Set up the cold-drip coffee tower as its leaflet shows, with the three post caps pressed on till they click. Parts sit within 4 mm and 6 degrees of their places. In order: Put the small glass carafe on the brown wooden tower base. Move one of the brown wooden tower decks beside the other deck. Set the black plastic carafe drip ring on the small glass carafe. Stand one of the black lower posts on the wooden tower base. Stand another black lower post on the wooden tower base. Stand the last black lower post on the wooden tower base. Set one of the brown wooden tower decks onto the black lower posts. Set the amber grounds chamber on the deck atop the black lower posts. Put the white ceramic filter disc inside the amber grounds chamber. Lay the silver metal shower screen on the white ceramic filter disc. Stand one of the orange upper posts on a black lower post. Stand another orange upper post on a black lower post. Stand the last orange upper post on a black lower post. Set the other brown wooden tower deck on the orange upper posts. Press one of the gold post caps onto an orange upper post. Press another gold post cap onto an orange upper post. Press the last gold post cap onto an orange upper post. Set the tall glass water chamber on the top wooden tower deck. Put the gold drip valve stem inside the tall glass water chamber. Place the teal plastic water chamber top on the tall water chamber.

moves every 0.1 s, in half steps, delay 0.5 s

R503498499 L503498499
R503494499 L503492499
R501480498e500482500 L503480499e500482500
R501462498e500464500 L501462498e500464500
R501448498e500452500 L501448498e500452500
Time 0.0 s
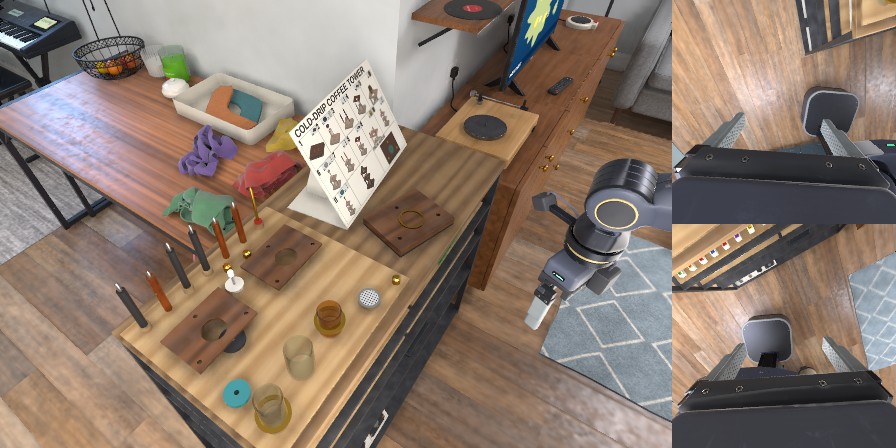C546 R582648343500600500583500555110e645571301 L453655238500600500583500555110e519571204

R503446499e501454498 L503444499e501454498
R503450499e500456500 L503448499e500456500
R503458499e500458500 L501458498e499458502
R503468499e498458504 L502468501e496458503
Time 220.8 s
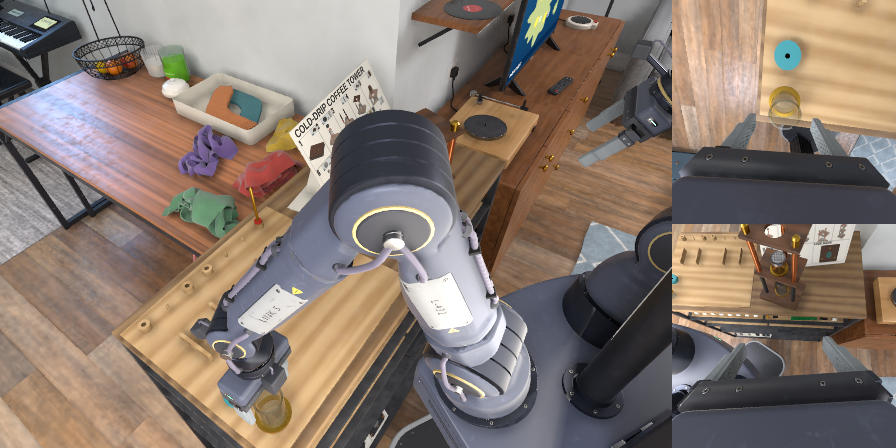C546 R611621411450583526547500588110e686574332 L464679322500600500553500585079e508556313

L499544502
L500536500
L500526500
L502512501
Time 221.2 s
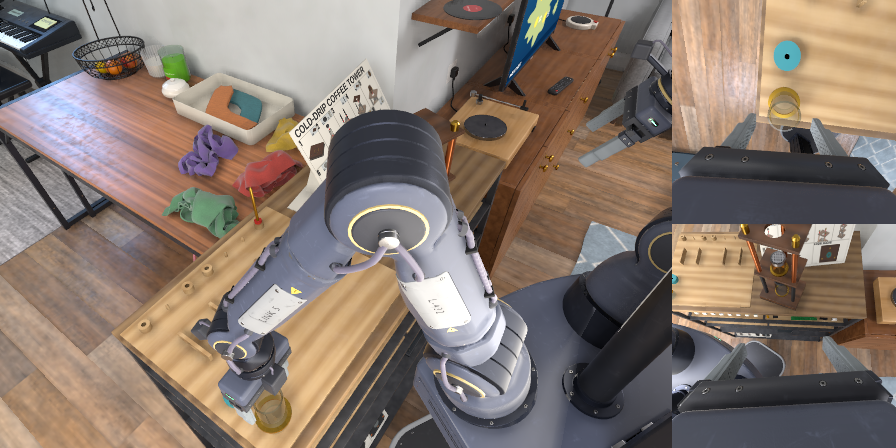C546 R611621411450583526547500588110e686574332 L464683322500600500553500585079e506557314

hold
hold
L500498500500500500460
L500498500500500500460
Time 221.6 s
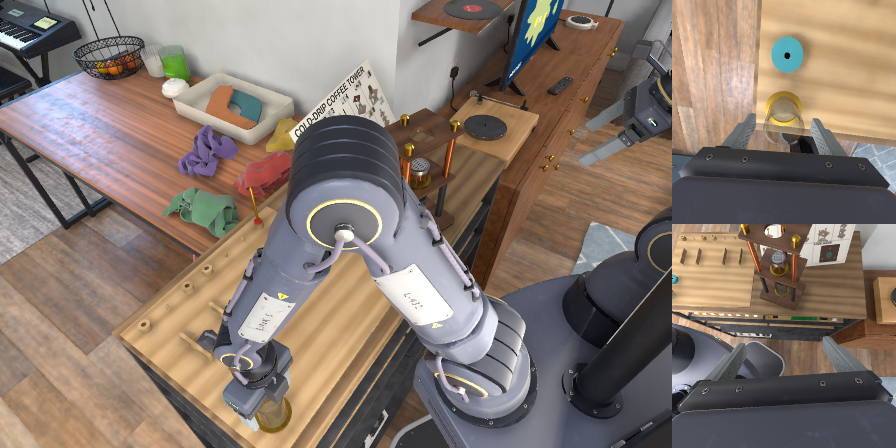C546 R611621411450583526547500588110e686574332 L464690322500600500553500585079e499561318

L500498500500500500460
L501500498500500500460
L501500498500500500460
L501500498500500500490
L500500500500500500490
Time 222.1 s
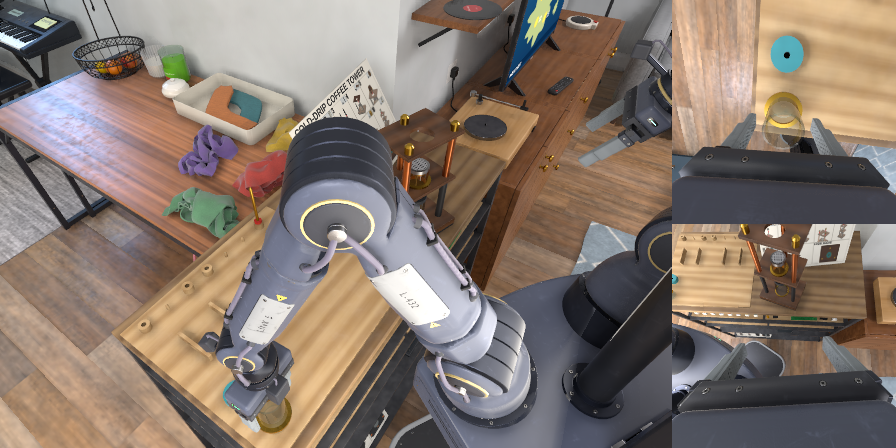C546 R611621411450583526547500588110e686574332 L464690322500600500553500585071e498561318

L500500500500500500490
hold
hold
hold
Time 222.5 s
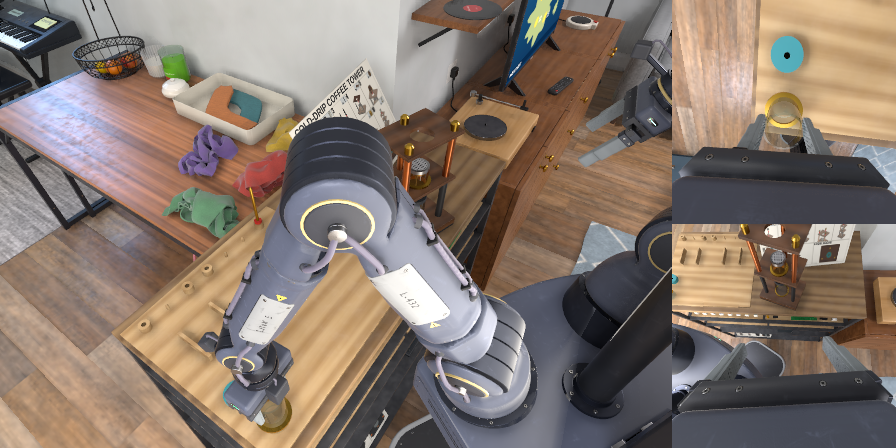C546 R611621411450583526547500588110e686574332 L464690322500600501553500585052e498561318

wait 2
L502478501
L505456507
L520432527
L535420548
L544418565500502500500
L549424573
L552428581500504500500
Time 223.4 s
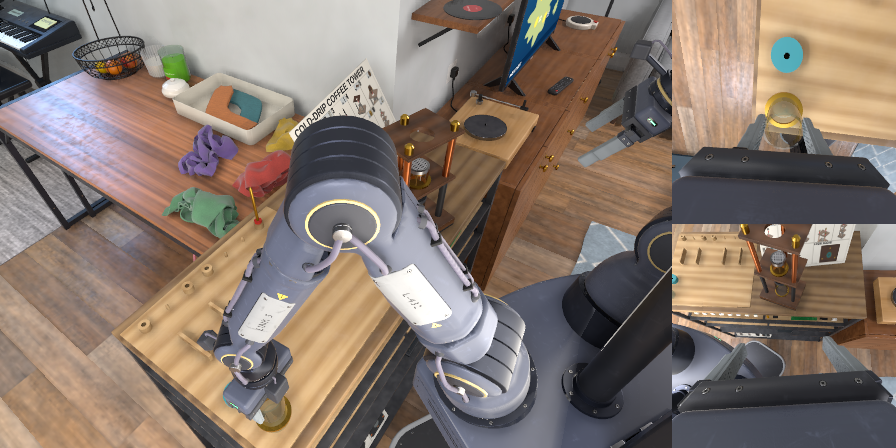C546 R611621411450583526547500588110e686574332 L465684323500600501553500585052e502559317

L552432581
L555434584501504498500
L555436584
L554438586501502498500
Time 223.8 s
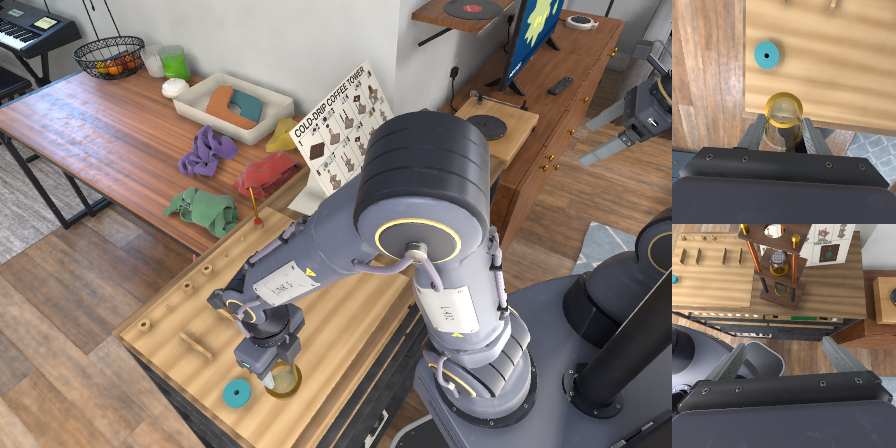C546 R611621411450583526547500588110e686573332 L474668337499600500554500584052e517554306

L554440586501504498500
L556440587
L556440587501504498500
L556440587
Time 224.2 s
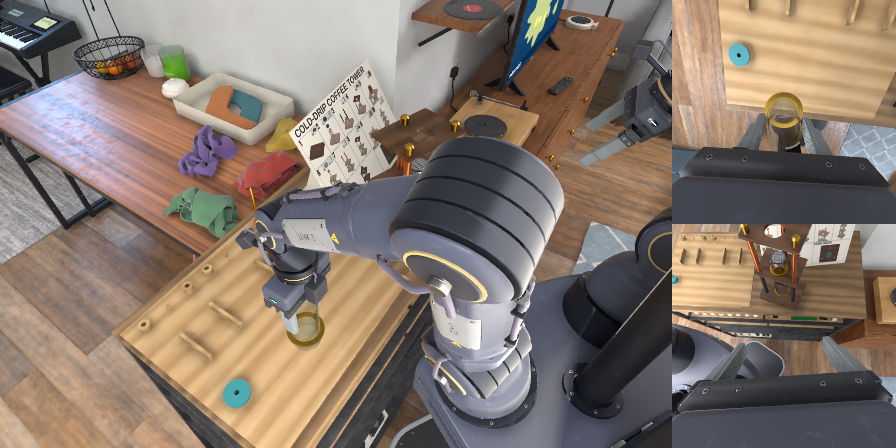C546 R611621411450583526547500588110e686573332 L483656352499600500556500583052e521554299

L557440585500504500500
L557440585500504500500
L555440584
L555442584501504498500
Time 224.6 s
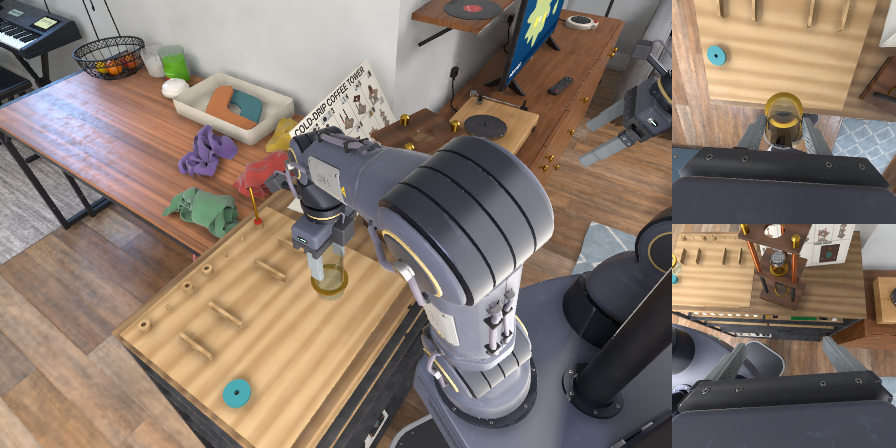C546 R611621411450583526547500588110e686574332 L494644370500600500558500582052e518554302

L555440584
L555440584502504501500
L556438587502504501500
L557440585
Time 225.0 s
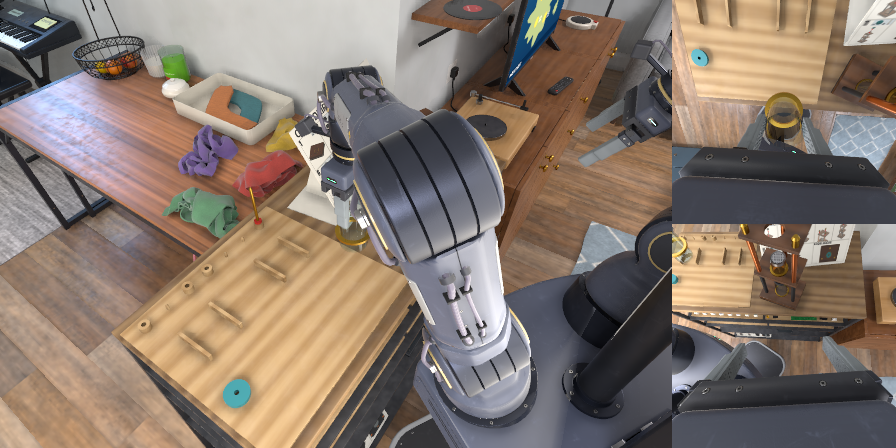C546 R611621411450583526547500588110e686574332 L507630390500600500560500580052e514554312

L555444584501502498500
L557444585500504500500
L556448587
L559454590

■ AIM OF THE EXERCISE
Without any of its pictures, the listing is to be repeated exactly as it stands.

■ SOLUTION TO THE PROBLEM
Set up the cold-drip coffee tower as its leaflet shows, with the three post caps pressed on till they click. Parts sit within 4 mm and 6 degrees of their places. In order: Put the small glass carafe on the brown wooden tower base. Move one of the brown wooden tower decks beside the other deck. Set the black plastic carafe drip ring on the small glass carafe. Stand one of the black lower posts on the wooden tower base. Stand another black lower post on the wooden tower base. Stand the last black lower post on the wooden tower base. Set one of the brown wooden tower decks onto the black lower posts. Set the amber grounds chamber on the deck atop the black lower posts. Put the white ceramic filter disc inside the amber grounds chamber. Lay the silver metal shower screen on the white ceramic filter disc. Stand one of the orange upper posts on a black lower post. Stand another orange upper post on a black lower post. Stand the last orange upper post on a black lower post. Set the other brown wooden tower deck on the orange upper posts. Press one of the gold post caps onto an orange upper post. Press another gold post cap onto an orange upper post. Press the last gold post cap onto an orange upper post. Set the tall glass water chamber on the top wooden tower deck. Put the gold drip valve stem inside the tall glass water chamber. Place the teal plastic water chamber top on the tall water chamber.

moves every 0.1 s, in half steps, delay 0.5 s

R503498499 L503498499
R503494499 L503492499
R501480498e500482500 L503480499e500482500
R501462498e500464500 L501462498e500464500
R501448498e500452500 L501448498e500452500
Time 0.0 s
C546 R582648343500600500583500555110e645571301 L453655238500600500583500555110e519571204

R503446499e501454498 L503444499e501454498
R503450499e500456500 L503448499e500456500
R503458499e500458500 L501458498e499458502
R503468499e498458504 L502468501e496458503
Time 220.8 s
C546 R611621411450583526547500588110e686574332 L464679322500600500553500585079e508556313

L499544502
L500536500
L500526500
L502512501
Time 221.2 s
C546 R611621411450583526547500588110e686574332 L464683322500600500553500585079e506557314

hold
hold
L500498500500500500460
L500498500500500500460
Time 221.6 s
C546 R611621411450583526547500588110e686574332 L464690322500600500553500585079e499561318

L500498500500500500460
L501500498500500500460
L501500498500500500460
L501500498500500500490
L500500500500500500490
Time 222.1 s
C546 R611621411450583526547500588110e686574332 L464690322500600500553500585071e498561318

L500500500500500500490
hold
hold
hold
Time 222.5 s
C546 R611621411450583526547500588110e686574332 L464690322500600501553500585052e498561318

wait 2
L502478501
L505456507
L520432527
L535420548
L544418565500502500500
L549424573
L552428581500504500500
Time 223.4 s
C546 R611621411450583526547500588110e686574332 L465684323500600501553500585052e502559317

L552432581
L555434584501504498500
L555436584
L554438586501502498500
Time 223.8 s
C546 R611621411450583526547500588110e686573332 L474668337499600500554500584052e517554306

L554440586501504498500
L556440587
L556440587501504498500
L556440587
Time 224.2 s
C546 R611621411450583526547500588110e686573332 L483656352499600500556500583052e521554299

L557440585500504500500
L557440585500504500500
L555440584
L555442584501504498500
Time 224.6 s
C546 R611621411450583526547500588110e686574332 L494644370500600500558500582052e518554302

L555440584
L555440584502504501500
L556438587502504501500
L557440585
Time 225.0 s
C546 R611621411450583526547500588110e686574332 L507630390500600500560500580052e514554312

L555444584501502498500
L557444585500504500500
L556448587
L559454590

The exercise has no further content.